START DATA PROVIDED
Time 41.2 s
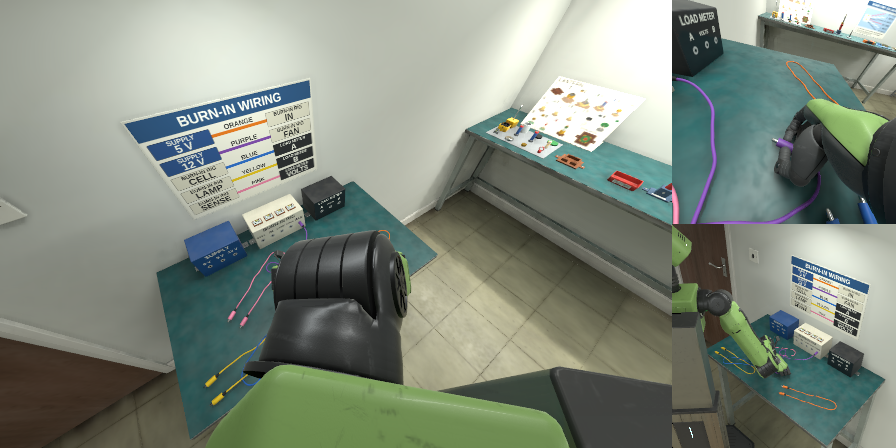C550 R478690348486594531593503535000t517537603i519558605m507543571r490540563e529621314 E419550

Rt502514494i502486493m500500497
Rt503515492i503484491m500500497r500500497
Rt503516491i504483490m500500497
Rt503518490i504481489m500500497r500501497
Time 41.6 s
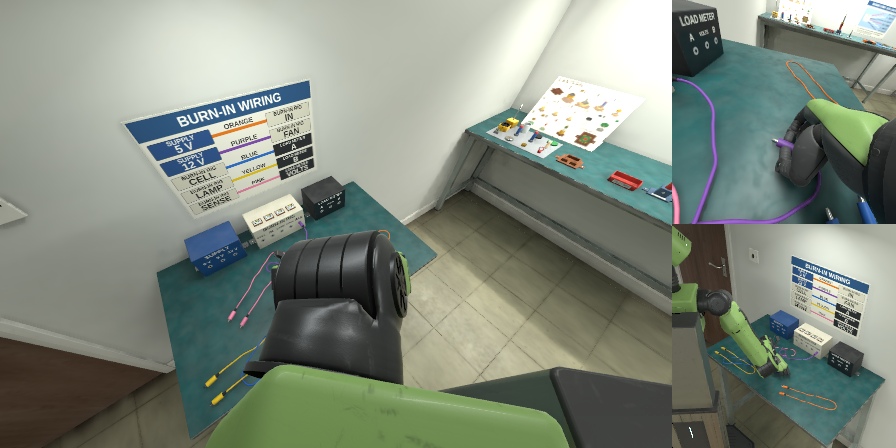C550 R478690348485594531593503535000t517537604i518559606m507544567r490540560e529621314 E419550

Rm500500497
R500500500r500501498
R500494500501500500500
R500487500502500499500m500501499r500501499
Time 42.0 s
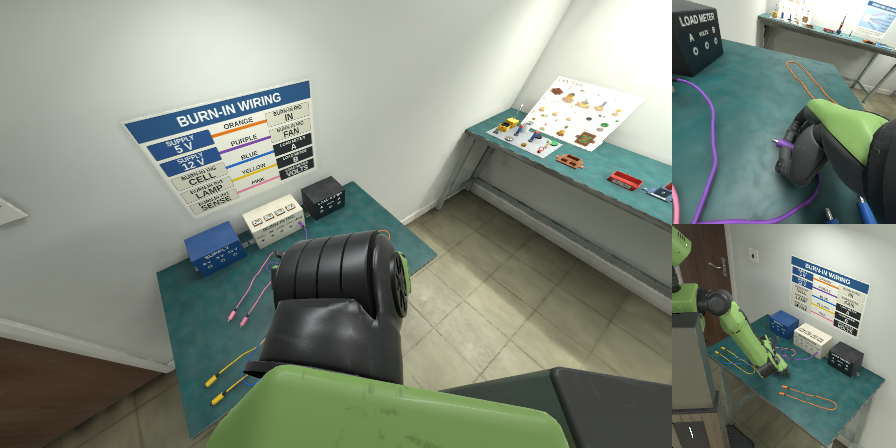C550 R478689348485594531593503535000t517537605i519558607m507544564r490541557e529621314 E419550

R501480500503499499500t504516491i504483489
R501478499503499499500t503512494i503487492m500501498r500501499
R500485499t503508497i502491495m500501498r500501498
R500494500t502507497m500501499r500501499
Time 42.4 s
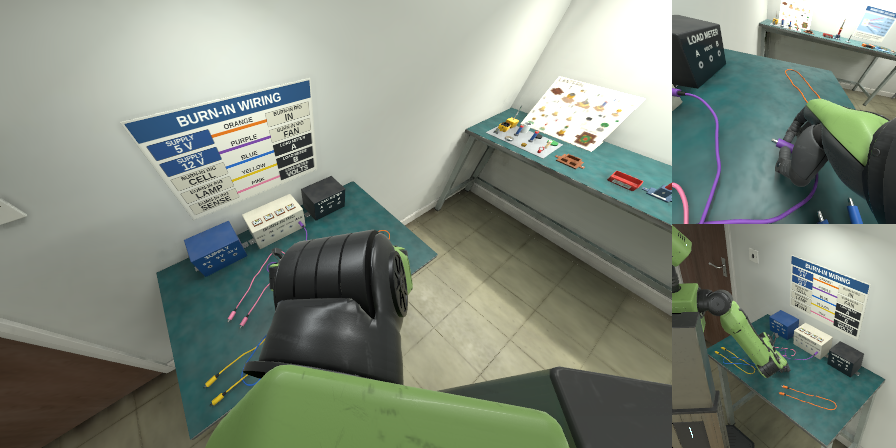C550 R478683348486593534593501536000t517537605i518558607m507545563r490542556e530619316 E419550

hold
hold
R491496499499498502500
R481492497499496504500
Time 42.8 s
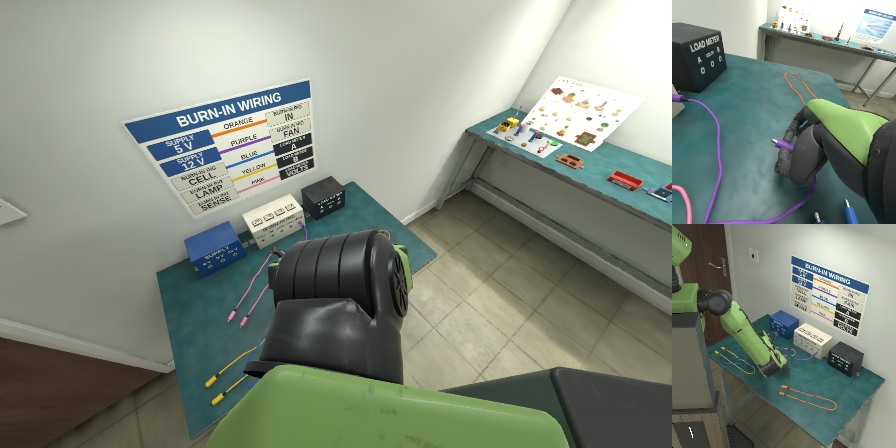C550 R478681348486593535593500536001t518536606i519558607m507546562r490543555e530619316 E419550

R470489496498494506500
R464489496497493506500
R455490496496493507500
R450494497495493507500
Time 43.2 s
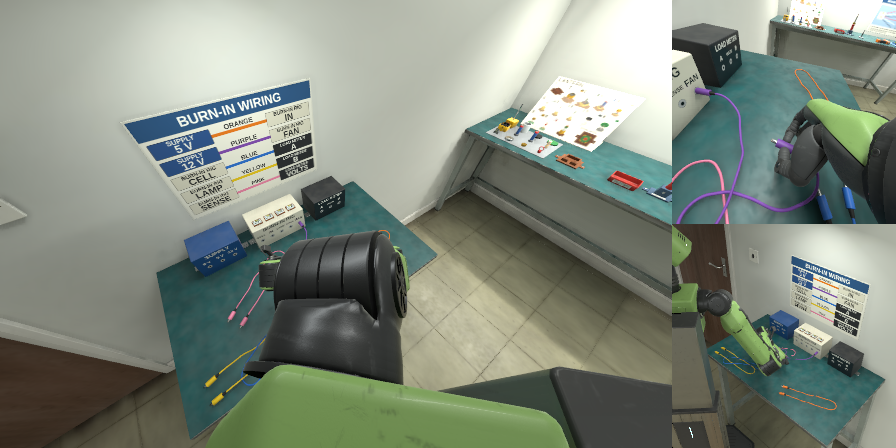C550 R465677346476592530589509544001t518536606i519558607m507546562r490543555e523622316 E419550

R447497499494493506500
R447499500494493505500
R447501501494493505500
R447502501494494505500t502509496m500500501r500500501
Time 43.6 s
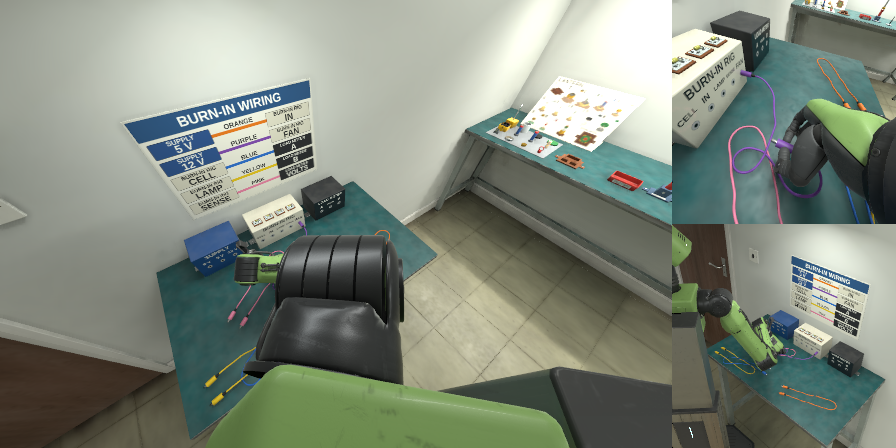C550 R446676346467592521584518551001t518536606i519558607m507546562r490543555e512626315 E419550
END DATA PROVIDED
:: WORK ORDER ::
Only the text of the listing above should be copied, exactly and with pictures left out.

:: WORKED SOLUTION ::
Time 41.2 s
C550 R478690348486594531593503535000t517537603i519558605m507543571r490540563e529621314 E419550

Rt502514494i502486493m500500497
Rt503515492i503484491m500500497r500500497
Rt503516491i504483490m500500497
Rt503518490i504481489m500500497r500501497
Time 41.6 s
C550 R478690348485594531593503535000t517537604i518559606m507544567r490540560e529621314 E419550

Rm500500497
R500500500r500501498
R500494500501500500500
R500487500502500499500m500501499r500501499
Time 42.0 s
C550 R478689348485594531593503535000t517537605i519558607m507544564r490541557e529621314 E419550

R501480500503499499500t504516491i504483489
R501478499503499499500t503512494i503487492m500501498r500501499
R500485499t503508497i502491495m500501498r500501498
R500494500t502507497m500501499r500501499
Time 42.4 s
C550 R478683348486593534593501536000t517537605i518558607m507545563r490542556e530619316 E419550

hold
hold
R491496499499498502500
R481492497499496504500
Time 42.8 s
C550 R478681348486593535593500536001t518536606i519558607m507546562r490543555e530619316 E419550

R470489496498494506500
R464489496497493506500
R455490496496493507500
R450494497495493507500
Time 43.2 s
C550 R465677346476592530589509544001t518536606i519558607m507546562r490543555e523622316 E419550

R447497499494493506500
R447499500494493505500
R447501501494493505500
R447502501494494505500t502509496m500500501r500500501
Time 43.6 s
C550 R446676346467592521584518551001t518536606i519558607m507546562r490543555e512626315 E419550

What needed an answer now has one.